Does the field support meaningful arithmetic? If sums, averages, and ranges produce useful results, the field is numeric. If they do not, the field is one of the other four categories.

Is the field used to uniquely identify an entity? If two records with the same value refer to the same real-world thing, the field is an identifier. If two records with the same value refer to two things that are the same in category but not the same entity, the field is dimensional.

Is the field a date, timestamp, or other position-in-time? If so, it is temporal, with the caveat that named periods derived from temporal data may be dimensional in their primary use.

Is the field unstructured prose? If so, it is free text, with the caveat that structured dimensional content may be embedded inside and may need extraction.

If none of the above apply, the field is dimensional. The remaining question is what kind of dimensional, which depends on whether the vocabulary is controlled, whether values have hierarchy, and whether multiple dimensions are composited into a single value.

Why the distinction matters for management.

Each of the five primary categories needs different treatment under data management.

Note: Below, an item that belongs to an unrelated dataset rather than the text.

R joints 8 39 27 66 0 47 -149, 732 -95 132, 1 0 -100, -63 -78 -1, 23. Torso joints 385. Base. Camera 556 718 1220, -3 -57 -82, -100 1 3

Numeric data needs validation against expected ranges and distribution monitoring. Identifier data needs uniqueness enforcement and referential integrity. Temporal data needs format normalisation and timezone handling. Free text needs structured extraction where relevant. Dimensional data needs a canonical reference, named ownership, an intake process, propagation, and the runtime layer that the target state describes.

A common error in data quality programmes is treating all the categories under one umbrella, with the same tools and the same processes. The umbrella works for the simple cases (validation, completeness, uniqueness) and fails for the cases that require category-specific treatment. Dimensional data is the category that suffers most from the one-size-fits-all approach, because the tools that work on the other categories explicitly do not address the semantic equivalence problem that dimensional data needs solved.

Naming the categories is the first step in giving each one the treatment it needs.